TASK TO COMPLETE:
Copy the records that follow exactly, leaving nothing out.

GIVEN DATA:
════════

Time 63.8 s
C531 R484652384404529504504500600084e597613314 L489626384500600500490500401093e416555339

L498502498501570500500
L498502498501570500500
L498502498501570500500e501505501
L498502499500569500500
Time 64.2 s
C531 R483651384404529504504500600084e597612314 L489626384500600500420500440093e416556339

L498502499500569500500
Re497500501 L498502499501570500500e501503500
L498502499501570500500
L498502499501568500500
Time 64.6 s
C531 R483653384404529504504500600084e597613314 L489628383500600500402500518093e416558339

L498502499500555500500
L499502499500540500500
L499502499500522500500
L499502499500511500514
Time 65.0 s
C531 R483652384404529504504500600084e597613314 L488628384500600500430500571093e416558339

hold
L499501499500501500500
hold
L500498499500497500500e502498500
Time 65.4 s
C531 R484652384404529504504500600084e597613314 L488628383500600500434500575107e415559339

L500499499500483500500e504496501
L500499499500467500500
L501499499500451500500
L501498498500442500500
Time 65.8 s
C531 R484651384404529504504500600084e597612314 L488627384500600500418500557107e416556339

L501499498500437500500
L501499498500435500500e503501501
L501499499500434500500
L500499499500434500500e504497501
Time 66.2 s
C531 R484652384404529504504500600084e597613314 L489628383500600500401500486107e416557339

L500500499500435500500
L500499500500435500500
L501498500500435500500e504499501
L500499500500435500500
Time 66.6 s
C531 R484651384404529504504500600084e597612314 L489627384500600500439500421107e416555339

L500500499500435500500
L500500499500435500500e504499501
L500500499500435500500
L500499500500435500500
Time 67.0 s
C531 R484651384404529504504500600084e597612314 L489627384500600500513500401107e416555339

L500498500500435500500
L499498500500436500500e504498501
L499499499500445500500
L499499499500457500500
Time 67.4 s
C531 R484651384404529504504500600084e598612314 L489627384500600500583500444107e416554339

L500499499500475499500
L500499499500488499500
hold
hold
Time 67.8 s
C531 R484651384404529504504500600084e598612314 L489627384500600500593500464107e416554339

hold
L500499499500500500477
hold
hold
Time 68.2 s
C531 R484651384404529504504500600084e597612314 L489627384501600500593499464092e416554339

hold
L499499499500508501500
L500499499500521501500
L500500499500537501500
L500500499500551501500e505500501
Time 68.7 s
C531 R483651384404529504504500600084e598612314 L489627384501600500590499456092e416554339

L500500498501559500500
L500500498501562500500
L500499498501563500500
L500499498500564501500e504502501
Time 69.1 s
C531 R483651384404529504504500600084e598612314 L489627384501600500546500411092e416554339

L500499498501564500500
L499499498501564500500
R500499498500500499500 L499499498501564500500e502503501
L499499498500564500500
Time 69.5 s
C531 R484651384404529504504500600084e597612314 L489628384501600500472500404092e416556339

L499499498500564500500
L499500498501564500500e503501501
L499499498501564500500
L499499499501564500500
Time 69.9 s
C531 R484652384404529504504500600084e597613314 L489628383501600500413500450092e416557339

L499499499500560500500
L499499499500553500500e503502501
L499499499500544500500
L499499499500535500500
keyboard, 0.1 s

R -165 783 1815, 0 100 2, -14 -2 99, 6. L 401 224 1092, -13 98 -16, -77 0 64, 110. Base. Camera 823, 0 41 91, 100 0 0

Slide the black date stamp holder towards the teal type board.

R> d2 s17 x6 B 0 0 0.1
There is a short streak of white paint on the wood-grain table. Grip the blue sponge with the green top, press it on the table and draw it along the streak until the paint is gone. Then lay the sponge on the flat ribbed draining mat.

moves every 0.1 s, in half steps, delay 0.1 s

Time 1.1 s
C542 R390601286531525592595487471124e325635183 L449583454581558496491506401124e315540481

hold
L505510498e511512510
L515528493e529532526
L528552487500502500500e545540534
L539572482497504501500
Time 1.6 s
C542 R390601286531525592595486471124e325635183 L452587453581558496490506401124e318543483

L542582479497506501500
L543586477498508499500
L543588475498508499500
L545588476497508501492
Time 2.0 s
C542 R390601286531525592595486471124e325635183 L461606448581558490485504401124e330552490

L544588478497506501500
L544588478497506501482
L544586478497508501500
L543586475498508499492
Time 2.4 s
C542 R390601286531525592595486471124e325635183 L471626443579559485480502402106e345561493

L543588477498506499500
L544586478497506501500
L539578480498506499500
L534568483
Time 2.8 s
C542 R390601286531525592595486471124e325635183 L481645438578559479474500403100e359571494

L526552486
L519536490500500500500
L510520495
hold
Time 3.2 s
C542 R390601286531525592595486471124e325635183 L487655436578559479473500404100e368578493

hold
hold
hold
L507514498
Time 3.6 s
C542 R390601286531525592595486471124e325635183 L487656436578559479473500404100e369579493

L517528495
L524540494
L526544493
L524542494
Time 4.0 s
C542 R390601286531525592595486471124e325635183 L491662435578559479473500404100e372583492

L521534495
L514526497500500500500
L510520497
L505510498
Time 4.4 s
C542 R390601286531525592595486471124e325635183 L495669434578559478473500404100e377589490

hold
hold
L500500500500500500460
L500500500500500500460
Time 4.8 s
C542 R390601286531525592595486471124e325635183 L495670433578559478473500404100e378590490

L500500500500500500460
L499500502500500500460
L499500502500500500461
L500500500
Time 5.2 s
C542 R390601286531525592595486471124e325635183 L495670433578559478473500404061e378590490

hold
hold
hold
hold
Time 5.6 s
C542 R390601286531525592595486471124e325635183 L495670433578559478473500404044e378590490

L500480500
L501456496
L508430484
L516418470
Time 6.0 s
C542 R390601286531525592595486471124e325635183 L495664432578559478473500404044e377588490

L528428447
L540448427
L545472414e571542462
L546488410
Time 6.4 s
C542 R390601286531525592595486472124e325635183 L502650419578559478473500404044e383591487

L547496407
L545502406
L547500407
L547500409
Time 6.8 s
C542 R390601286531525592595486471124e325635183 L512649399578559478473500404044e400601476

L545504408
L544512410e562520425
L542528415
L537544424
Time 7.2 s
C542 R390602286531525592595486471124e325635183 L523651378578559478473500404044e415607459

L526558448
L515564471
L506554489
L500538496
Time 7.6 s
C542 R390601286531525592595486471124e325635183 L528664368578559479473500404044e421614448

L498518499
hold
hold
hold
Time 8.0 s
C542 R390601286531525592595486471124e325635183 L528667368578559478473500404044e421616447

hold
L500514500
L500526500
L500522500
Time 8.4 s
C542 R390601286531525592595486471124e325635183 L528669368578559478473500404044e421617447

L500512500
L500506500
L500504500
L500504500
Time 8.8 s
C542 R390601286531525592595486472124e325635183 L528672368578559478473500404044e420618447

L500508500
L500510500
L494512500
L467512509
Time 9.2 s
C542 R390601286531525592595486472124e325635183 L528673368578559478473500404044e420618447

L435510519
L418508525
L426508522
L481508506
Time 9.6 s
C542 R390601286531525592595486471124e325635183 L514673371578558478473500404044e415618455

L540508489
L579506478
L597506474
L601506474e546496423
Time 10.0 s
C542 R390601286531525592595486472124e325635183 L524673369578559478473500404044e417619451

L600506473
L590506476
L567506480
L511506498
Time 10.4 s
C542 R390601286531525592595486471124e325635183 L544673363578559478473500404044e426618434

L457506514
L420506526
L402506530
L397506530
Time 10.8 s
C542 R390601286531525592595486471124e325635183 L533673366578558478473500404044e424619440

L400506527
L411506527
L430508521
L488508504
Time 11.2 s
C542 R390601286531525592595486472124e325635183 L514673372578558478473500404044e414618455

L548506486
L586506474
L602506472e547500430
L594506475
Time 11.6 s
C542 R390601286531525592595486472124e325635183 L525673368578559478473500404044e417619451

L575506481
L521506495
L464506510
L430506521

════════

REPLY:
Time 63.8 s
C531 R484652384404529504504500600084e597613314 L489626384500600500490500401093e416555339

L498502498501570500500
L498502498501570500500
L498502498501570500500e501505501
L498502499500569500500
Time 64.2 s
C531 R483651384404529504504500600084e597612314 L489626384500600500420500440093e416556339

L498502499500569500500
Re497500501 L498502499501570500500e501503500
L498502499501570500500
L498502499501568500500
Time 64.6 s
C531 R483653384404529504504500600084e597613314 L489628383500600500402500518093e416558339

L498502499500555500500
L499502499500540500500
L499502499500522500500
L499502499500511500514
Time 65.0 s
C531 R483652384404529504504500600084e597613314 L488628384500600500430500571093e416558339

hold
L499501499500501500500
hold
L500498499500497500500e502498500
Time 65.4 s
C531 R484652384404529504504500600084e597613314 L488628383500600500434500575107e415559339

L500499499500483500500e504496501
L500499499500467500500
L501499499500451500500
L501498498500442500500
Time 65.8 s
C531 R484651384404529504504500600084e597612314 L488627384500600500418500557107e416556339

L501499498500437500500
L501499498500435500500e503501501
L501499499500434500500
L500499499500434500500e504497501
Time 66.2 s
C531 R484652384404529504504500600084e597613314 L489628383500600500401500486107e416557339

L500500499500435500500
L500499500500435500500
L501498500500435500500e504499501
L500499500500435500500
Time 66.6 s
C531 R484651384404529504504500600084e597612314 L489627384500600500439500421107e416555339

L500500499500435500500
L500500499500435500500e504499501
L500500499500435500500
L500499500500435500500
Time 67.0 s
C531 R484651384404529504504500600084e597612314 L489627384500600500513500401107e416555339

L500498500500435500500
L499498500500436500500e504498501
L499499499500445500500
L499499499500457500500
Time 67.4 s
C531 R484651384404529504504500600084e598612314 L489627384500600500583500444107e416554339

L500499499500475499500
L500499499500488499500
hold
hold
Time 67.8 s
C531 R484651384404529504504500600084e598612314 L489627384500600500593500464107e416554339

hold
L500499499500500500477
hold
hold
Time 68.2 s
C531 R484651384404529504504500600084e597612314 L489627384501600500593499464092e416554339

hold
L499499499500508501500
L500499499500521501500
L500500499500537501500
L500500499500551501500e505500501
Time 68.7 s
C531 R483651384404529504504500600084e598612314 L489627384501600500590499456092e416554339

L500500498501559500500
L500500498501562500500
L500499498501563500500
L500499498500564501500e504502501
Time 69.1 s
C531 R483651384404529504504500600084e598612314 L489627384501600500546500411092e416554339

L500499498501564500500
L499499498501564500500
R500499498500500499500 L499499498501564500500e502503501
L499499498500564500500
Time 69.5 s
C531 R484651384404529504504500600084e597612314 L489628384501600500472500404092e416556339

L499499498500564500500
L499500498501564500500e503501501
L499499498501564500500
L499499499501564500500
Time 69.9 s
C531 R484652384404529504504500600084e597613314 L489628383501600500413500450092e416557339

L499499499500560500500
L499499499500553500500e503502501
L499499499500544500500
L499499499500535500500
keyboard, 0.1 s

R -165 783 1815, 0 100 2, -14 -2 99, 6. L 401 224 1092, -13 98 -16, -77 0 64, 110. Base. Camera 823, 0 41 91, 100 0 0

Slide the black date stamp holder towards the teal type board.

R> d2 s17 x6 B 0 0 0.1
There is a short streak of white paint on the wood-grain table. Grip the blue sponge with the green top, press it on the table and draw it along the streak until the paint is gone. Then lay the sponge on the flat ribbed draining mat.

moves every 0.1 s, in half steps, delay 0.1 s

Time 1.1 s
C542 R390601286531525592595487471124e325635183 L449583454581558496491506401124e315540481

hold
L505510498e511512510
L515528493e529532526
L528552487500502500500e545540534
L539572482497504501500
Time 1.6 s
C542 R390601286531525592595486471124e325635183 L452587453581558496490506401124e318543483

L542582479497506501500
L543586477498508499500
L543588475498508499500
L545588476497508501492
Time 2.0 s
C542 R390601286531525592595486471124e325635183 L461606448581558490485504401124e330552490

L544588478497506501500
L544588478497506501482
L544586478497508501500
L543586475498508499492
Time 2.4 s
C542 R390601286531525592595486471124e325635183 L471626443579559485480502402106e345561493

L543588477498506499500
L544586478497506501500
L539578480498506499500
L534568483
Time 2.8 s
C542 R390601286531525592595486471124e325635183 L481645438578559479474500403100e359571494

L526552486
L519536490500500500500
L510520495
hold
Time 3.2 s
C542 R390601286531525592595486471124e325635183 L487655436578559479473500404100e368578493

hold
hold
hold
L507514498
Time 3.6 s
C542 R390601286531525592595486471124e325635183 L487656436578559479473500404100e369579493

L517528495
L524540494
L526544493
L524542494
Time 4.0 s
C542 R390601286531525592595486471124e325635183 L491662435578559479473500404100e372583492

L521534495
L514526497500500500500
L510520497
L505510498
Time 4.4 s
C542 R390601286531525592595486471124e325635183 L495669434578559478473500404100e377589490

hold
hold
L500500500500500500460
L500500500500500500460
Time 4.8 s
C542 R390601286531525592595486471124e325635183 L495670433578559478473500404100e378590490

L500500500500500500460
L499500502500500500460
L499500502500500500461
L500500500
Time 5.2 s
C542 R390601286531525592595486471124e325635183 L495670433578559478473500404061e378590490

hold
hold
hold
hold
Time 5.6 s
C542 R390601286531525592595486471124e325635183 L495670433578559478473500404044e378590490

L500480500
L501456496
L508430484
L516418470
Time 6.0 s
C542 R390601286531525592595486471124e325635183 L495664432578559478473500404044e377588490

L528428447
L540448427
L545472414e571542462
L546488410
Time 6.4 s
C542 R390601286531525592595486472124e325635183 L502650419578559478473500404044e383591487

L547496407
L545502406
L547500407
L547500409
Time 6.8 s
C542 R390601286531525592595486471124e325635183 L512649399578559478473500404044e400601476

L545504408
L544512410e562520425
L542528415
L537544424
Time 7.2 s
C542 R390602286531525592595486471124e325635183 L523651378578559478473500404044e415607459

L526558448
L515564471
L506554489
L500538496
Time 7.6 s
C542 R390601286531525592595486471124e325635183 L528664368578559479473500404044e421614448

L498518499
hold
hold
hold
Time 8.0 s
C542 R390601286531525592595486471124e325635183 L528667368578559478473500404044e421616447

hold
L500514500
L500526500
L500522500
Time 8.4 s
C542 R390601286531525592595486471124e325635183 L528669368578559478473500404044e421617447

L500512500
L500506500
L500504500
L500504500
Time 8.8 s
C542 R390601286531525592595486472124e325635183 L528672368578559478473500404044e420618447

L500508500
L500510500
L494512500
L467512509
Time 9.2 s
C542 R390601286531525592595486472124e325635183 L528673368578559478473500404044e420618447

L435510519
L418508525
L426508522
L481508506
Time 9.6 s
C542 R390601286531525592595486471124e325635183 L514673371578558478473500404044e415618455

L540508489
L579506478
L597506474
L601506474e546496423
Time 10.0 s
C542 R390601286531525592595486472124e325635183 L524673369578559478473500404044e417619451

L600506473
L590506476
L567506480
L511506498
Time 10.4 s
C542 R390601286531525592595486471124e325635183 L544673363578559478473500404044e426618434

L457506514
L420506526
L402506530
L397506530
Time 10.8 s
C542 R390601286531525592595486471124e325635183 L533673366578558478473500404044e424619440

L400506527
L411506527
L430508521
L488508504
Time 11.2 s
C542 R390601286531525592595486472124e325635183 L514673372578558478473500404044e414618455

L548506486
L586506474
L602506472e547500430
L594506475
Time 11.6 s
C542 R390601286531525592595486472124e325635183 L525673368578559478473500404044e417619451

L575506481
L521506495
L464506510
L430506521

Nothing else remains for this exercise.